Leading up to our departure, I was consumed with anxiety. It devoured my thinking and pulsed through my body with every breath I took. The Unknown has always sparked my nerves and quite frankly inhibited many opportunities I have been given in life. About a week before our endeavor, I contemplated backing out of the trip, and had there not been a financial obligation, I would have. Thankfully—and I deeply mean that—I decided to pull myself together and get on that first plane of many towards the biggest adventure of my life thus far. Needless to say, after not having a panic attack, contracting deep vein thrombosis, or dying, I was pumped for the rest of the trip.
We landed in Nepal on January 7. My morale skyrocketed after meeting Claire, a representative for PEPY Tours https://www.facebook.com/pepytours, which was the company we worked with. She was so genuinely excited to see all of us that the difficulties of traveling seemed to fade away. That night, Claire and two other PEPY workers led a few ceremonies to help connect us to Nepal and each other. It’s difficult to express how meaningful this night was for me. To be able to shed away all the walls that are built up when surrounded by peers and just simply be vulnerable with each other was amazing.

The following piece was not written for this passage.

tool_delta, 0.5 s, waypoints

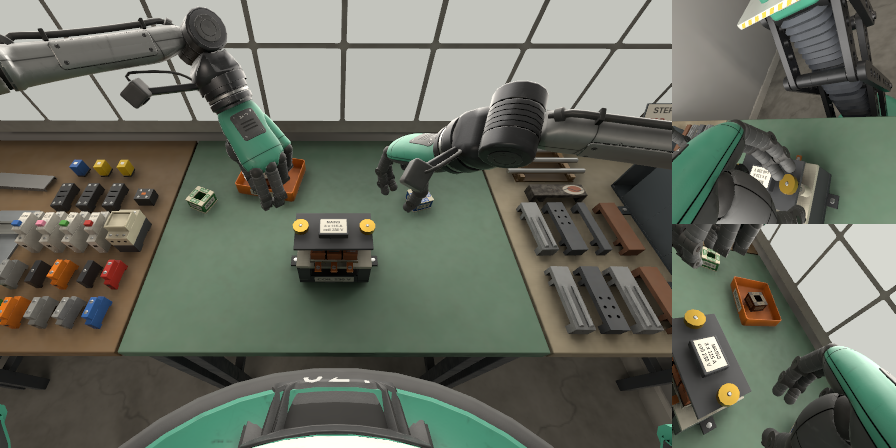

We woke up early the next morning to begin our adventures. I can’t possibly fit in all the wonderful experiences that I was exposed to in this short article, but I want to touch on my time at the Ashram. For those unaware, an Ashram is a place of solace for orphans and troubled kids who have nowhere else to go. These children are able to live, eat, and attend school completely free in exchange for working within the community. All the Scholars were welcomed with open arms by the founder, Swami Ji. We were able to hear his life story and the story of the Ashram’s beginning. Swami Ji endured trials throughout his life that could cast a great shadow over mine; however, he stood resilient and proud of them. Clearly, he didn’t spend a second worrying about his past and the bad it held, but rather the positivity and good vibes of the people around him.
I have struggled for the longest time with not letting go of my past; it has haunted me for as long as I can remember, and it would have continued to haunt me had I never encountered the greatness of Swami Ji. His resilience inspired me to accept the past—accept that it happened and that it has shaped the person I am today—but to move on and accomplish great things with the time I have left. Spending a second worrying about the past is wasting a second in the present, and for this realization I want to seriously, greatly, and epically thank Swami Ji.
All that I have learned from my trip would not have been possible if it weren’t for Amarillo College and their investment in me as a student. This time in my life will forever be held close to my heart, and I can’t thank AC enough for that.